MTRACE(8) - System Manager's Manual

MTRACE(8) - System Manager’s Manual #

MTRACE(8) - System Manager’s Manual

NAME #

mtrace - print multicast path from a source to a receiver

SYNOPSIS #

mtrace [-lMnpsv] [-g gateway] [-i if_addr] [-m max_hops] [-q nqueries] [-r host] [-S stat_int] [-t ttl] [-w waittime] source [receiver] [group]

DESCRIPTION #

Assessing problems in the distribution of IP multicast traffic can be difficult. mtrace utilizes a tracing feature implemented in multicast routers (mrouted version 3.3 and later) that is accessed via an extension to the IGMP protocol. A trace query is passed hop-by-hop along the reverse path from the receiver to the source, collecting hop addresses, packet counts, and routing error conditions along the path, and then the response is returned to the requestor.

The only required parameter is the source host name or address. The default receiver is the host running mtrace, and the default group is “MBone Audio” (224.2.0.1), which is sufficient if packet loss statistics for a particular multicast group are not needed. These two optional parameters may be specified to test the path to some other receiver in a particular group, subject to some constraints as detailed below. The two parameters can be distinguished because the receiver is a unicast address and the group is a multicast address.

The options are as follows:

-g gateway

Send the trace query via unicast directly to the multicast router gateway rather than multicasting the query. This must be the last-hop router on the path from the intended source to the receiver. NOTE: Read the BUGS section below.

-i if_addr

Use if_addr as the local interface address (on a multi-homed host) for sending the trace query and as the default for the receiver and the response destination.

-l

Loop indefinitely printing packet rate and loss statistics for the multicast path every 10 seconds (see -S stat_int).

-M

Always send the response using multicast rather than attempting unicast first.

-m max_hops

Set to the maximum number of hops that will be traced from the receiver back toward the source. The default is 32 hops (infinity for the DVMRP routing protocol).

-n

Print hop addresses numerically rather than symbolically and numerically (saves a nameserver address-to-name lookup for each router found on the path).

-p

Listen passively for multicast responses from traces initiated by others. This works best when run on a multicast router.

-q nqueries

Set the maximum number of query attempts for any hop to nqueries. The default is 3.

-r host

Send the trace response to host rather than to the host on which mtrace is being run, or to a multicast address other than the one registered for this purpose (224.0.1.32).

-S stat_int

Change the interval between statistics gathering traces to stat_int seconds (default 10 seconds).

-s

Print a short form output including only the multicast path and not the packet rate and loss statistics.

-t ttl

Set the ttl (time-to-live, or number of hops) for multicast trace queries and responses. The default is 64, except for local queries to the “all routers” multicast group which use ttl 1.

-v

Verbose mode; show hop times on the initial trace and statistics display.

-w waittime

Set the time to wait for a trace response to waittime seconds (default 3 seconds).

How It Works #

The technique used by the traceroute tool to trace unicast network paths will not work for IP multicast because ICMP responses are specifically forbidden for multicast traffic. Instead, a tracing feature has been built into the multicast routers. This technique has the advantage that additional information about packet rates and losses can be accumulated while the number of packets sent is minimized.
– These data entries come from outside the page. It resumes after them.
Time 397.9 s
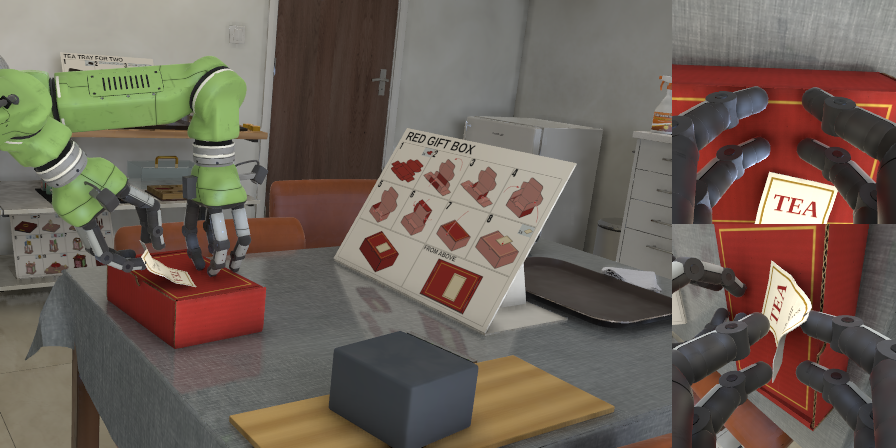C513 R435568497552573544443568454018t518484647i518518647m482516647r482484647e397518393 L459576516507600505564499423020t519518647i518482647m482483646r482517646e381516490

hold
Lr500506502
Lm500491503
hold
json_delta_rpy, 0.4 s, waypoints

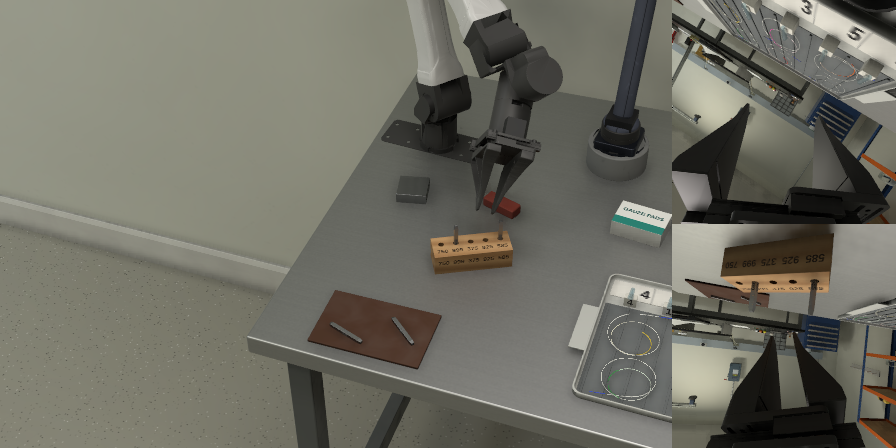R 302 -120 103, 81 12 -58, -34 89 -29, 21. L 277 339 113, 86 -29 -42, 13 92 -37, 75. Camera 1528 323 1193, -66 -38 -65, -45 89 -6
Since multicast uses reverse path forwarding, the trace is run backwards from the receiver to the source. A trace query packet is sent to the last hop multicast router (the leaf router for the desired receiver address). The last hop router builds a trace response packet, fills in a report for its hop, and forwards the trace packet using unicast to the router it believes is the previous hop for packets originating from the specified source. Each router along the path adds its report and forwards the packet. When the trace response packet reaches the first hop router (the router that is directly connected to the source’s net), that router sends the completed response to the response destination address specified in the trace query.

If some multicast router along the path does not implement the multicast traceroute feature or if there is some outage, then no response will be returned. To solve this problem, the trace query includes a maximum hop count field to limit the number of hops traced before the response is returned. That allows a partial path to be traced.

The reports inserted by each router contain not only the address of the hop, but also the ttl required to forward and some flags to indicate routing errors, plus counts of the total number of packets on the incoming and outgoing interfaces and those forwarded for the specified group. Taking differences in these counts for two traces separated in time and comparing the output packet counts from one hop with the input packet counts of the next hop allows the calculation of packet rate and packet loss statistics for each hop to isolate congestion problems.

Finding the Last-Hop Router #

The trace query must be sent to the multicast router which is the last hop on the path from the source to the receiver. If the receiver is on the local subnet (as determined using the subnet mask), then the default method is to multicast the trace query to all-routers.mcast.net (224.0.0.2) with a ttl of 1. Otherwise, the trace query is multicast to the group address since the last hop router will be a member of that group if the receiver is. Therefore it is necessary to specify a group that the intended receiver is joined. This multicast is sent with a default ttl of 64, which may not be sufficient for all cases (changed with the -t option). If the last hop router is known, it may also be addressed directly using the -g option). Alternatively, if it is desired to trace a group that the receiver has not joined, but it is known that the last-hop router is a member of another group, the -g option may also be used to specify a different multicast address for the trace query.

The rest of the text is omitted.